A Spanish stamp featuring Ibn Hazm
Ibn Hazm (7 November 994–15 August 1064) was an Andalusian-Arab philosopher, litterateur, historian, jurist and theologian born in Córdoba, present-day Spain. He was a leading proponent of the Zahiri school of Islamic thought and produced a reported 400 works of which only 40 still survive, covering a range of topics such as jurisprudence, logic, history, ethics, comparative religion, and theology, as well as the The Ring of the Dove, on the art of love
Lineage
Ibn Hazm was born into a notable family - his grand father Sa'id and his father Ahmad both held high positions in the court of the Umayyad Caliph Hisham II- and professed a Persian genealogy. However scholars believe that Iberian converts adopted such genealogies to better identify with the Arabs and favor evidence that points to an Christian Iberian family background hailing from Manta Lisham (near Sevilla).
Read Ibn Hazm's work, The Tawq-al-hamâma, in Arabic, free from the Library of the University of Leiden.
Career
From the death of the grand vizier al-Muzaffar in 1008 the Caliphate of Cordoba became embroiled in a civil war that lasted until 1031 resulting in its collapse and the emergence of many smaller states called the Taifa's. Ibn Hazm's father died in 1012 and Ibn Hazm continued to support the Umayyads, for which he was frequently imprisoned. By 1031 Ibn Hazm retreated to his family estate and Manta Lisham and had begun to express his activist convictions in the literary form.
He served as a minister in the government multiple times, under different caliphs. He used to serve under the Umayyad Caliphs of Córdoba, and was known to have worked under Al-Mansur Ibn Abi Aamir, Hajib (Grand Vizier) to the last of the Ummayad caliphs, Hisham III.
According to a saying of the period, "the tongue of Ibn Hazm was a twin brother to the sword of al-Hajjaj" (a famous 7th century general and governor of Iraq) and he became so frequently quoted that the phrase “Ibn Hazm said” became proverbial.
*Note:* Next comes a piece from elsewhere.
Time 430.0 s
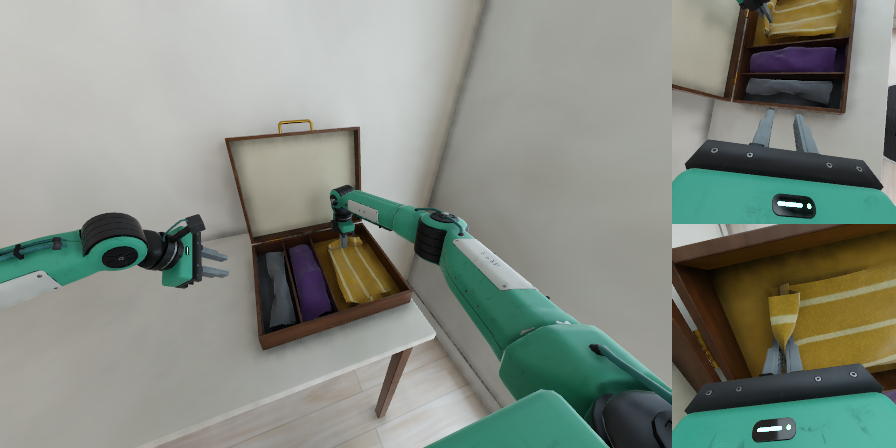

He opposed the allegorical interpretation of religious texts, preferring instead a grammatical and syntactical interpretation of the Qur'an. He granted cognitive legitimacy only to revelation and sensation and considered deductive reasoning insufficient in legal and religious matters. He did much to revitalize the Zahiri madhhab, which denied the legitimacy of legal rulings based upon qiyas (analogy) and focused upon the literal meanings of legal injunctions in the Qur'an and hadith. Many of his rulings differed from those of his Zahiri predecessors, and consequently Ibn Hazm's followers are sometimes described as comprising a distinct madhhab.